Já que é do Benfica que estamos a falar, o Benfica poderia ter 60 seniores nos quadros, ou seja, 30 da equipa A, 30 da equipa B. Mais 30 juniores, mais 30 juvenis (tem equipa B? Mais 60 juvenis). E por aí fora. Isto permitiria os empréstimos de jogadores importantes e precisam de tempo de jogo, mas ainda não no Benfica (João Carvalho, p.e.), mas acabaria com esta forma de emprestar só para condicionar equipas adversárias.

 

O número acaba por ser completamente ad-hoc.
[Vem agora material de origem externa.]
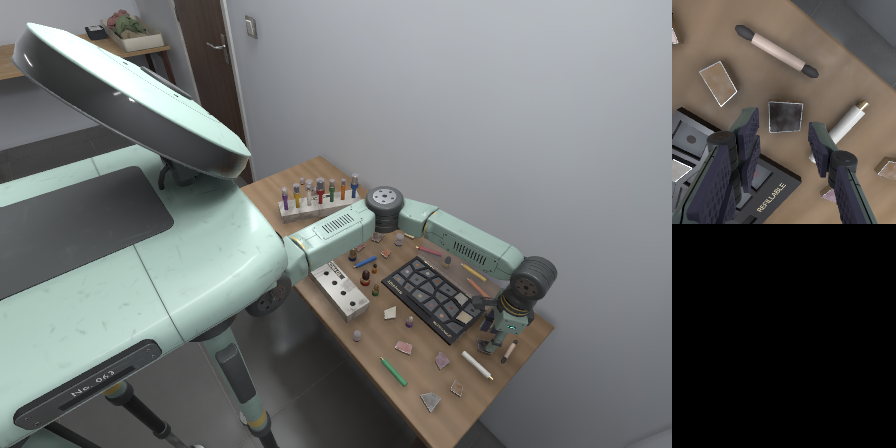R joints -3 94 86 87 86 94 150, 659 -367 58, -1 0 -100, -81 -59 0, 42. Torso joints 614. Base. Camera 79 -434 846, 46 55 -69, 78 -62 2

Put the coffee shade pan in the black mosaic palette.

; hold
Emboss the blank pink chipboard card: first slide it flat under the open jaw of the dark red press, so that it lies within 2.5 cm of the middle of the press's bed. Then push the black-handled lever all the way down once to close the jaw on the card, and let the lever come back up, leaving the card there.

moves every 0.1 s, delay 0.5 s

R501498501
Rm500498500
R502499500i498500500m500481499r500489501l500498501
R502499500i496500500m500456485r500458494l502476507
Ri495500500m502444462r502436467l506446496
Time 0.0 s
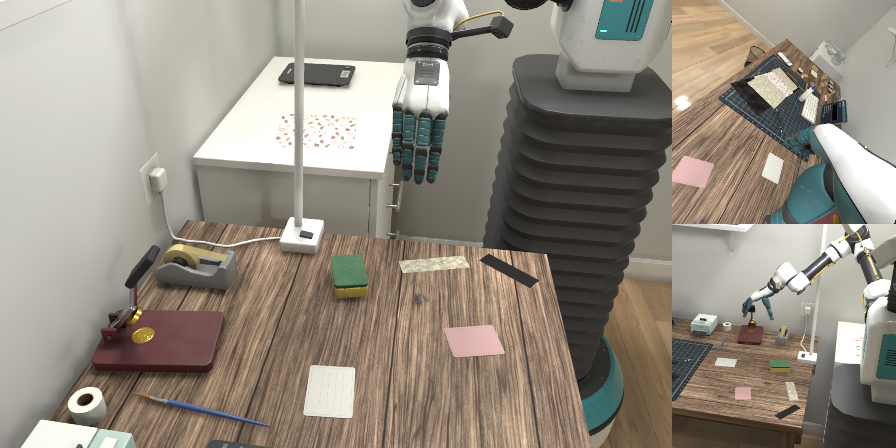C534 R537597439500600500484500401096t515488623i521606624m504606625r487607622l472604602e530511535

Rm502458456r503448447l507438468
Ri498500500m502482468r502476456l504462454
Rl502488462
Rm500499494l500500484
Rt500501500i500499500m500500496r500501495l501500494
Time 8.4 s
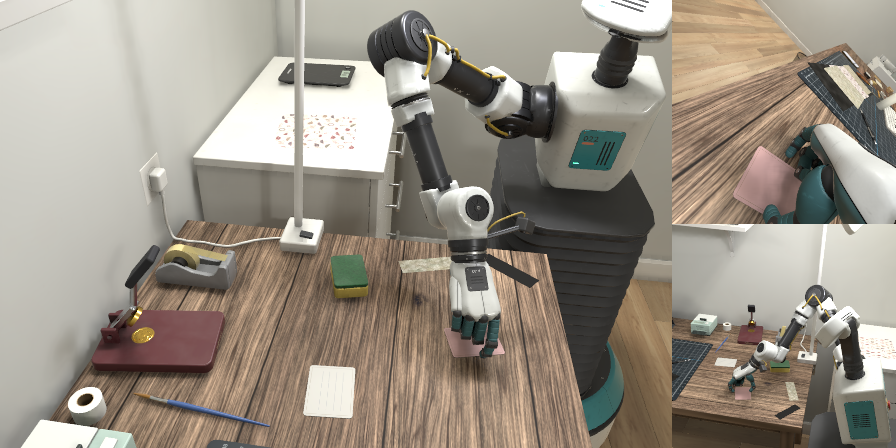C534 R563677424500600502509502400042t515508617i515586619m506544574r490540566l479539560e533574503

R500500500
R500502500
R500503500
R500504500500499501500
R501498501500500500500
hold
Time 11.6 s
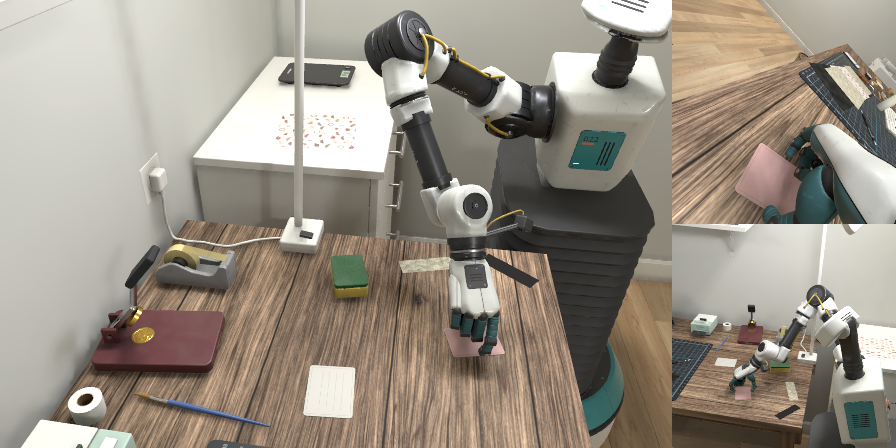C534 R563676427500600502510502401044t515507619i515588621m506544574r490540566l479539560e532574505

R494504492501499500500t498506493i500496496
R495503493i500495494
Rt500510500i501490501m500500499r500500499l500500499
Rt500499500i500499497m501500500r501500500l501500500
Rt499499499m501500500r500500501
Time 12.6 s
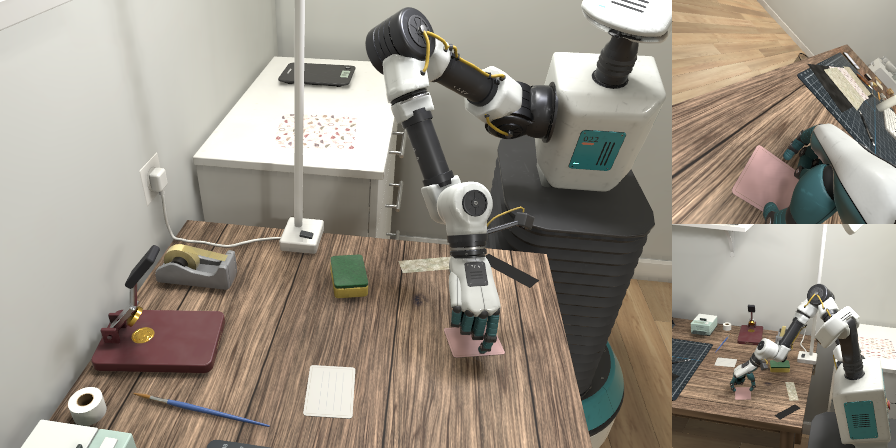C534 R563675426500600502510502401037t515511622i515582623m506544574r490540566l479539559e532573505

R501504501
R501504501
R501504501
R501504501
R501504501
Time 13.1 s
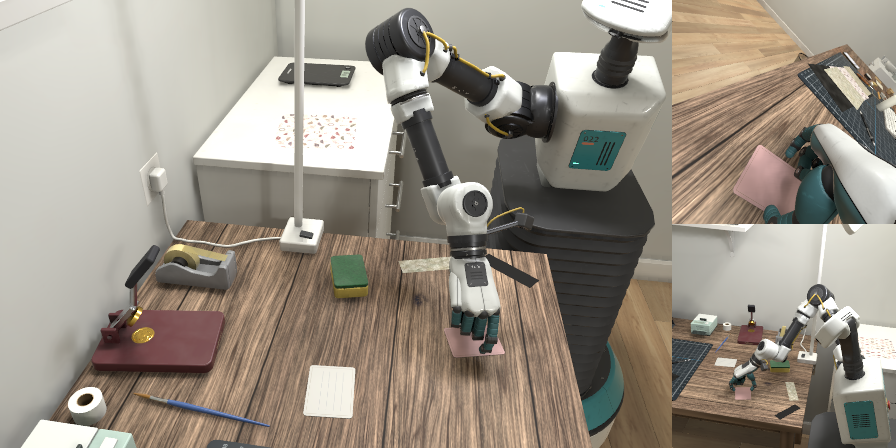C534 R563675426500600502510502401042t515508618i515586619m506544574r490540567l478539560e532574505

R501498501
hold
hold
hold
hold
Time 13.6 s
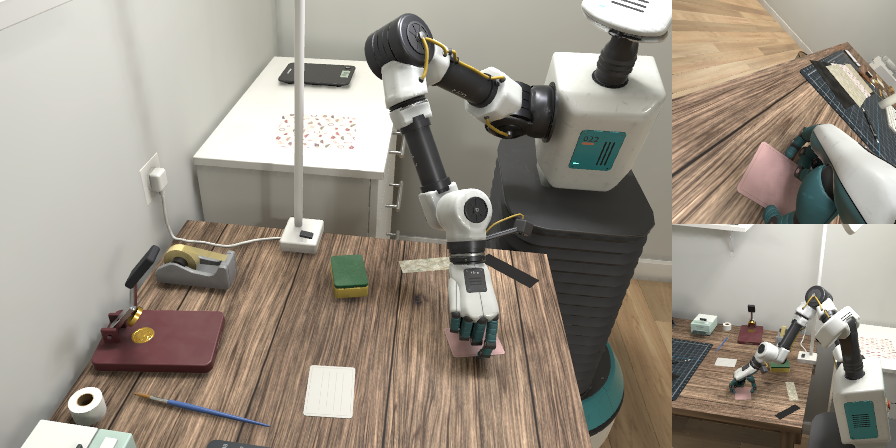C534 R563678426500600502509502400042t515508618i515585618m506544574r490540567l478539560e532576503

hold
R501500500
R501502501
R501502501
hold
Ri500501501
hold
Se calhar o número ideal era 32, ou algo decrescente (tipo 35 jogadores na equipa A, 30 na equipa B, 25 na equipa C), irrelevante. Mas o plano seria limitar o número de passes que os clubes podem deter sem prejudicar os jogadores que realmente beneficiam de empréstimos. Porque com 60 gajos fazem-se 2 plantéis e ainda sobram uns 15-20 jogadores para empréstimo. 25 na equipa A, 15-20 na equipa B (que seria complementada com juniores) e os restantes seriam para emprestar. E eu não acredito que nenhum clube consiga ter 15 hot prospects no ponto para irem fazer um ou dois anos à Primeira Liga e voltarem com qualidade para integrar o plantel.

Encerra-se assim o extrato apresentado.